近年の食中毒発生動向から思うこと厚生労働省の食中毒発生統計(2)によれば、2011年の腸管出血性大腸菌食中毒患者数は、714名(うち死者7名)です。これに対して、ノロウイルス8619名(死者0名)、サルモネラ属菌3068名(同3名)、カンピロバクター2341名(同0名)となっています。これからすると、腸管出血性大腸菌感染症は患者数が少ない割に多くの死者を出している怖い病原体だという印象を受けます。しかし、逆に見ると、他の食中毒の方がずっと頻繁に発生する身近な食中毒とも言えます。さらに、ユッケ事件が発生する前の1996年から2010年までを見ると、腸管出血性大腸菌食中毒の死者が22名(2011年を入れると29名)なのに対して、サルモネラ属菌食中毒では16名(同19名)と、恐ろしさでは決して引けを取らないことが分かります。 (2)厚生労働省食中毒統計
食中毒菌の汚染源腸管出血性大腸菌、カンピロバクターやサルモネラ属菌は、健康な動物(今では、これに人も含まれるかもしれません)の腸管内に生息し、その糞便に汚染された肉類、野菜類や鶏卵が食中毒の原因になります。米国やドイツでの過去の調査では、羊67%、山羊56%、牛21%、豚7.5%の糞便から腸管出血性大腸菌が検出されました。また、市販鶏肉の40-60%からカンピロバクターが検出されるのは普通で、検出率80%を超えることもあります。サルモネラでは鶏卵の汚染対策が重要で、我が国では、産官揃って進めた農場清浄化対策の結果、汚染鶏卵は相当減りました。しかし、日本でさえ、今でも汚染鶏卵は5,000個に1個と言われています。
法規制直後の遵守と時間経過による緩み食べ物というのは、一度味を覚えてしまうと、禁止されたとしてもどうしても食べたくなる人が出てきます。その結果、闇でレバー刺しを出す店が出てきたり、家庭で市販レバーを生食したりと、これまで以上に危険な行為が出現する可能性があります。それどころか、元来生食はしなかったはずの豚肉・豚レバー、はては、猪の肉・レバーに至るまで販売されることもあると聞き、愕然とします。どうやら、牛は禁止されているが、豚は禁止されていないからだとか。また、SPF豚という「無菌豚」を使っているから大丈夫であるなどと、明らかな誤認がまかり通っているとも聞き、牛の規制措置の本来の意味が全く伝わっていないことに寂しさを感じると共に、人間の食に対する欲求に驚かされます。
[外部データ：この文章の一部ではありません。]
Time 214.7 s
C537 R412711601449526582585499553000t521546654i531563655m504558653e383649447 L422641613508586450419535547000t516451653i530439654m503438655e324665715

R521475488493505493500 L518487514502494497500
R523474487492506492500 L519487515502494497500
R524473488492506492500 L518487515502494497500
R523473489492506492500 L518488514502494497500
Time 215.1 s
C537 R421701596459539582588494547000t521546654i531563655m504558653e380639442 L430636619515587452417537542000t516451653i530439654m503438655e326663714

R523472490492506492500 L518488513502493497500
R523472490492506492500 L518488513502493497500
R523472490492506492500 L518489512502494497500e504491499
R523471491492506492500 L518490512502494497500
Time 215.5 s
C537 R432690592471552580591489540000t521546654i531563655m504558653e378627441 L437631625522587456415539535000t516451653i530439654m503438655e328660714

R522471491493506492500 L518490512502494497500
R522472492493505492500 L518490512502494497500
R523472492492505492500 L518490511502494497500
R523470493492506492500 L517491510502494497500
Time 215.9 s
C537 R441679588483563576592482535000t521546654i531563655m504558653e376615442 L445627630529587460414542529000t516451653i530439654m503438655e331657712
消費者の食の安全意識維持のために何をすべきか農場から小売店までの衛生管理だけでは防止できない細菌汚染があり、さらには家庭での調理段階で最終的に汚染を断ち切らなければならないこと、そして、そのためには食品産業や家庭でどのようなことに注意せねばならないかについて常に情報提供し続けなければならないと思います。昔から食中毒予防の3原則として、付けない、増やさない、殺菌する、が合い言葉のように言われています。まずは、これを多くの方々に覚えてもらうことも有効と思います。その実際としては、冒頭で紹介したSUNATEC理事長の庄司氏も述べていらっしゃいますが、食品産業においては、従事者の健康管理と食品汚染を防止するための手洗いの徹底や施設の洗浄殺菌という食品衛生の基本、感染症予防対策の有効手段が実施されているか繰り返し確認することです。また、家庭では、土が付いた可能性のある野菜などはよく洗う、菌が付着している可能性のある肉類の調理には、それがまな板や包丁など調理器具を汚染する危険性を意識して調理することが大切です。また、菌を増やさないために、調理した食品はすぐに食べる、あるいは冷蔵・冷凍保存します。菌を殺すためには加熱が一番です。汚染の危険がある部位は、特にしっかり加熱しましょう。